Table 6. Fitting constants (time variation).

Constants	$p_{00}$	$p_{10}$	$p_{01}$	$p_{20}$	$p_{11}$	$p_{02}$
Value	−1.17	0.030	0.042	−0.0001	−0.0004	−0.0006

shows the numerical values of the fitting constants involved.

Compared with the previous cases, these multiplicative numerical constants have less significance. However, based on the found fitting constants, the quadratic contribution is smaller than the linear one. This may suggest that the nonlinear terms could be exponential or logarithmic. To fully understand the phenomenon mathematically, one would probably have to increase the amount of data available and combine all the independent variables (temperature, time, thickness, fill density, and gravity) into a single characteristic numerical equation (not necessarily polynomial). This would allow for the separation of the contribution of SME and viscoelastic effects.

4. Conclusions and Outlooks

Numerous results and considerations regarding material behavior and the shape-memory effect were obtained through the conducted experiments and analyses on 180 specimens performed in this research. However, by using curve- and surface-fitting tools for data analysis, the complexity of the problem was even more evident, given a large number of independent variables involved and the lack of mathematical knowledge related to SME. However, for the possible applications and feasible devices, such as passive sensors, the methodology of applied research proved to be the correct way to pursue the studies. It was ascertained that samples with a filling density of 60%, and a total thickness of 0.4 mm, responded readily to the activation of the shape-memory phenomenon, showing high flexural curvatures for short exposure times and for temperatures close to that of the glass transition (55 °C). Thereby, through this research, the potential of this new 4D-printing technology and the possible results that can be achieved with more in-depth future work is understood.
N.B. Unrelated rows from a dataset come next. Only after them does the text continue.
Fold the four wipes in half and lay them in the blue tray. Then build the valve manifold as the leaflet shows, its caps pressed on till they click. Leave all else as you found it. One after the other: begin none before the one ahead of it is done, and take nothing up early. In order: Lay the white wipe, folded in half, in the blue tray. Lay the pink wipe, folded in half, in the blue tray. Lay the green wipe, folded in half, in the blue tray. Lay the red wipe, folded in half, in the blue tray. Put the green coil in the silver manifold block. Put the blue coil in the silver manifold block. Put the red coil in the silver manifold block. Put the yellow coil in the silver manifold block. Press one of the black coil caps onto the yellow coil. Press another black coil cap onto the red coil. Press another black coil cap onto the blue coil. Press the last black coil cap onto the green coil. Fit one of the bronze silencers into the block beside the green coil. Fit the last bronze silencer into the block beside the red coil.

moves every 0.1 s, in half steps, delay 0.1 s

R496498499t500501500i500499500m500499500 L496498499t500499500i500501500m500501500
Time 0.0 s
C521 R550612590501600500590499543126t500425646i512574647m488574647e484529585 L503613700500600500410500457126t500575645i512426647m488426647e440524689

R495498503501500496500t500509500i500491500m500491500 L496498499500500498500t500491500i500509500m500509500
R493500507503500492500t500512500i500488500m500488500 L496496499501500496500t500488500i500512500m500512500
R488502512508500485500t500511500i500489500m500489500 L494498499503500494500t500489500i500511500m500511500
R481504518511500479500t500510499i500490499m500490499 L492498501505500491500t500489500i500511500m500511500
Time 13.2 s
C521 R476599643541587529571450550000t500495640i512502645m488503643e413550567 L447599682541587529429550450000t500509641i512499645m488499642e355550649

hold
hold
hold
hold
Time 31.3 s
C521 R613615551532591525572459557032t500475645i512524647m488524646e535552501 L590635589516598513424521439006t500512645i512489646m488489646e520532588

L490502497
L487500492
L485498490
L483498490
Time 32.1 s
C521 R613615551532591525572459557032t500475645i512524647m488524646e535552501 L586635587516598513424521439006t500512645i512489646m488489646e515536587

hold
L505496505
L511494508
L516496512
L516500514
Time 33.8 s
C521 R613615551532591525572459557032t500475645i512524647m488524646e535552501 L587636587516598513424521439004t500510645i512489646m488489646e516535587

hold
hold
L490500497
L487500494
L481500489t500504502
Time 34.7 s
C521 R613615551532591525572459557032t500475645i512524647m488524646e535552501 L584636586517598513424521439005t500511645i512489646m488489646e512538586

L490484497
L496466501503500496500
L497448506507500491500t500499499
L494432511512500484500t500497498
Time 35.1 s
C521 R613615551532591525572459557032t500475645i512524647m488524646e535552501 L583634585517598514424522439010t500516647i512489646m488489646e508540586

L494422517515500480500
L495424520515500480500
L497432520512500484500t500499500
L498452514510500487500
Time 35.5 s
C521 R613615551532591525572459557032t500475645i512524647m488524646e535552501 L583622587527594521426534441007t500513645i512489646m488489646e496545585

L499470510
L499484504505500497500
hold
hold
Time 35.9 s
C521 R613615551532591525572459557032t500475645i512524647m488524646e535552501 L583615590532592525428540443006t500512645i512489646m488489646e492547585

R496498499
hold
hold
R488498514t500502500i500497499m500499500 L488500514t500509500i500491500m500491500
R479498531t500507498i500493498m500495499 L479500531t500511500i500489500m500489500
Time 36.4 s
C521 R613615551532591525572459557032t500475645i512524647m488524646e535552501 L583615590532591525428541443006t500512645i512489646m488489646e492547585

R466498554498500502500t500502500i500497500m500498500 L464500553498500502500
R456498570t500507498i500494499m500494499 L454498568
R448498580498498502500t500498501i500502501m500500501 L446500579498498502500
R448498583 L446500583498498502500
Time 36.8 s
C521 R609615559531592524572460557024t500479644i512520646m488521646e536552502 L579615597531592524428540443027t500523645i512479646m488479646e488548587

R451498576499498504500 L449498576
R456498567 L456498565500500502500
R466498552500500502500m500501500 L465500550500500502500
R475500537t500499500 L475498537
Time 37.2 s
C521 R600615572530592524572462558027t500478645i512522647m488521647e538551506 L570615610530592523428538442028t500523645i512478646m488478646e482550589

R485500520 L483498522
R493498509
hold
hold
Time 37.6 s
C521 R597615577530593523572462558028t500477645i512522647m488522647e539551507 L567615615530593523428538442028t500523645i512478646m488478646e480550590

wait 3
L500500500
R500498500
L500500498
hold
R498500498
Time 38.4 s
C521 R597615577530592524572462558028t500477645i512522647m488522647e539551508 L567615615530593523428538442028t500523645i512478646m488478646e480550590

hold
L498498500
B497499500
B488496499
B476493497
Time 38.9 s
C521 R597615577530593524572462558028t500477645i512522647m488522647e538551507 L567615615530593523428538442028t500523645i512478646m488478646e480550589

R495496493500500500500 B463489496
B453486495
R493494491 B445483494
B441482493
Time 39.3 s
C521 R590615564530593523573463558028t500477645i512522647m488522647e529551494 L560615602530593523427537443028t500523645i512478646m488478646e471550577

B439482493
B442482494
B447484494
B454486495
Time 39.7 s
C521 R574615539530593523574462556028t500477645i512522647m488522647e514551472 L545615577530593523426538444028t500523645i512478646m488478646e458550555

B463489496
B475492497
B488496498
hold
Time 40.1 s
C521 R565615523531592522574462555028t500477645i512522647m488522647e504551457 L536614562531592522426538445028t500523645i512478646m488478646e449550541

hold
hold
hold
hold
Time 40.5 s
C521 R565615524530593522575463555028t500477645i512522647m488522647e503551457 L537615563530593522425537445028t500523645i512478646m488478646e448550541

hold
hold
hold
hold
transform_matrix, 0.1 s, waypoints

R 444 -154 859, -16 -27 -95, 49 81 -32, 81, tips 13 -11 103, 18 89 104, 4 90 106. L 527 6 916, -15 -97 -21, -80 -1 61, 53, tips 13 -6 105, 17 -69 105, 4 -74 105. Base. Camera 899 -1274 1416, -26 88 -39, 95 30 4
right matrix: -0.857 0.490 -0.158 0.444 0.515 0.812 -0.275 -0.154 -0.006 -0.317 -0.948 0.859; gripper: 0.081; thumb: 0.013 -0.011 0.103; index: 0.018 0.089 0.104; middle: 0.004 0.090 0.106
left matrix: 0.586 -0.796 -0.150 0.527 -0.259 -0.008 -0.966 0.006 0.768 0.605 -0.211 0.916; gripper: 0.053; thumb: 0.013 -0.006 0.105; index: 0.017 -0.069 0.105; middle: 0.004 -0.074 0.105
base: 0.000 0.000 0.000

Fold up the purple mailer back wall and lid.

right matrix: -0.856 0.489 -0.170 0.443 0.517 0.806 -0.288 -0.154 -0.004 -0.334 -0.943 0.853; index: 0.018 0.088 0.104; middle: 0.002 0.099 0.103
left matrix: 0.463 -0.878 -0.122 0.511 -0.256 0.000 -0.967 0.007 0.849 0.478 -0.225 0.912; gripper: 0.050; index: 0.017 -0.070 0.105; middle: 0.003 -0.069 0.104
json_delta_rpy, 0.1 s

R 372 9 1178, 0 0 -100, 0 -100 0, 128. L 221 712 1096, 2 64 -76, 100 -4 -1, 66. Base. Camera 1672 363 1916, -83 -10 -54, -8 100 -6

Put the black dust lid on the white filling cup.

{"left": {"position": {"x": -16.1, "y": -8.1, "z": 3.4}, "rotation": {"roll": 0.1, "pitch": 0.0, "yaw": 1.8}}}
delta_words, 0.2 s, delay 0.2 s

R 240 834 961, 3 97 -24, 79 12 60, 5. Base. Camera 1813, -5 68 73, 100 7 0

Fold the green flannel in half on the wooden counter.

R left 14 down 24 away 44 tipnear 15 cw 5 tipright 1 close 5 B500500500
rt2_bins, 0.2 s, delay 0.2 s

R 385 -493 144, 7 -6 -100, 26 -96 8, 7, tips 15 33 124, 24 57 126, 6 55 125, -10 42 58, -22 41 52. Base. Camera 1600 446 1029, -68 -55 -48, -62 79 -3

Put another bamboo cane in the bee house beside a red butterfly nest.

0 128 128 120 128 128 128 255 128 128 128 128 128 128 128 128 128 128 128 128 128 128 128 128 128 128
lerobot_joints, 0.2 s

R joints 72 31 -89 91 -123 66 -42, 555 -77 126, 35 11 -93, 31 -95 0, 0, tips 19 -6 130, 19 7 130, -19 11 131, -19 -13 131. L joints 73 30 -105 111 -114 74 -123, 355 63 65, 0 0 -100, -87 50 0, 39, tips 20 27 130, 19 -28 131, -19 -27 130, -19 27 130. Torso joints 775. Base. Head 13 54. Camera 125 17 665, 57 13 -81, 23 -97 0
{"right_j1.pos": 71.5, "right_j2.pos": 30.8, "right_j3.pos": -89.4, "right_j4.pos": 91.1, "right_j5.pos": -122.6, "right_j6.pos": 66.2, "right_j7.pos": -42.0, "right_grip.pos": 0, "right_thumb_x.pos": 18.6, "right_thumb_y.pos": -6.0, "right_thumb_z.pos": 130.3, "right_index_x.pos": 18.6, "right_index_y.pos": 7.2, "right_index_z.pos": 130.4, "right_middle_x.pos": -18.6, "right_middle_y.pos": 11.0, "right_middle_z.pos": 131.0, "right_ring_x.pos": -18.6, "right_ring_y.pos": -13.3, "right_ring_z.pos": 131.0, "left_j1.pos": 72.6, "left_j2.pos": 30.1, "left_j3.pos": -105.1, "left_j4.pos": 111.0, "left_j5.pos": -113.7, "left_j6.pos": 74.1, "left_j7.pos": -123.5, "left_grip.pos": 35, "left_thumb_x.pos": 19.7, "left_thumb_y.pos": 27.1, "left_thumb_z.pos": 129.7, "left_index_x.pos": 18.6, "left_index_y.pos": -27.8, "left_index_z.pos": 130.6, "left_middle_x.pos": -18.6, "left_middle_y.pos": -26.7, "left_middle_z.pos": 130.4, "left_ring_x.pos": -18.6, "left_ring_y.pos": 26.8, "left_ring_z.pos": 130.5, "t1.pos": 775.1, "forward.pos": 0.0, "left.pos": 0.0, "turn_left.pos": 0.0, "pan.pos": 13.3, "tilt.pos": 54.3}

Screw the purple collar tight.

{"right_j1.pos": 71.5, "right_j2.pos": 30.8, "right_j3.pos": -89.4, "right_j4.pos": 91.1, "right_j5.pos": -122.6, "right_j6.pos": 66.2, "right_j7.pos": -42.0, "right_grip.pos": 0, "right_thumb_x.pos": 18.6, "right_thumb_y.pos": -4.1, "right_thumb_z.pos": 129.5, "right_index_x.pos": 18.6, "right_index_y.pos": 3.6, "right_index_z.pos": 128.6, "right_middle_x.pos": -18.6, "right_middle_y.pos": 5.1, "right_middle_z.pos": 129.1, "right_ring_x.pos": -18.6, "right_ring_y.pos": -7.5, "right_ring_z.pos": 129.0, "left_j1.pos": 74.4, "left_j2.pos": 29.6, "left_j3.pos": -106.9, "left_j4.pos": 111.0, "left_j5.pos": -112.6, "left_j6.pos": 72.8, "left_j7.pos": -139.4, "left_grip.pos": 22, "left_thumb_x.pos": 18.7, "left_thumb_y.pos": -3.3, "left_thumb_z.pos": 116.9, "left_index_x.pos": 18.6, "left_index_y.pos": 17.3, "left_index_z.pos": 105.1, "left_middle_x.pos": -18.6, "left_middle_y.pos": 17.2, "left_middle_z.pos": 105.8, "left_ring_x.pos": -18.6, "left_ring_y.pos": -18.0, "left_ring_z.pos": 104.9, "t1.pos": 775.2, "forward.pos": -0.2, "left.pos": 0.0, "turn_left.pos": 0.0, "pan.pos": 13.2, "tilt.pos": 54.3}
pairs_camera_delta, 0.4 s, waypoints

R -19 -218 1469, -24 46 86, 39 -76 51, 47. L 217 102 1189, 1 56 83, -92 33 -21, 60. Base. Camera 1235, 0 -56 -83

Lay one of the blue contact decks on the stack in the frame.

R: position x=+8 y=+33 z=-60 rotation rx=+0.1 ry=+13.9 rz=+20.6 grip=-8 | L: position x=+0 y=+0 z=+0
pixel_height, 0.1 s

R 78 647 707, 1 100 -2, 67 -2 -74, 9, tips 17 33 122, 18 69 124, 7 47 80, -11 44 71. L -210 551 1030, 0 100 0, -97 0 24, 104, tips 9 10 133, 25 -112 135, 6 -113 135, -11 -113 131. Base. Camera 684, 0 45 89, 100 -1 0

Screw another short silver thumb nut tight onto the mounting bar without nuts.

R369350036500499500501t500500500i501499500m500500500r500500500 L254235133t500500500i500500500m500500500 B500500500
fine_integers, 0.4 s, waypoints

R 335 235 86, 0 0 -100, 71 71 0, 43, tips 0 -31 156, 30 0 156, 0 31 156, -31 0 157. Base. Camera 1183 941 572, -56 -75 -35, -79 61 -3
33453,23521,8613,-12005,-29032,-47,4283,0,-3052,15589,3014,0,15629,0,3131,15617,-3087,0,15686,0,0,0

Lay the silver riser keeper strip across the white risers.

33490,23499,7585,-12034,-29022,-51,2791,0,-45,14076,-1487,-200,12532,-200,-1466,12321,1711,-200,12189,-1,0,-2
To extend this research, it would be fascinating to interpolate all the experimental results obtained, looking for a link between the independent variables. Then, a characteristic constant of the SME could be derived, which links all the variables, and which could depend on the amount of PLA used to produce the component itself. All this could lead to an understanding about the amount of residual stress generated during the printing process. Continuing in this direction, through more excellent computer support, the development of a complete prediction of deformations (via FEA), and the implementation of the possibility of cyclic recovery of one’s form, one could easily associate this technology with various fields of engineering application. The goal, given the high potential, could be the development of bio-based passive sensors that do not require external (electronic) components and reduce material waste and environmental impact due to the minimization of the number of components and the biodegradability of the PLA.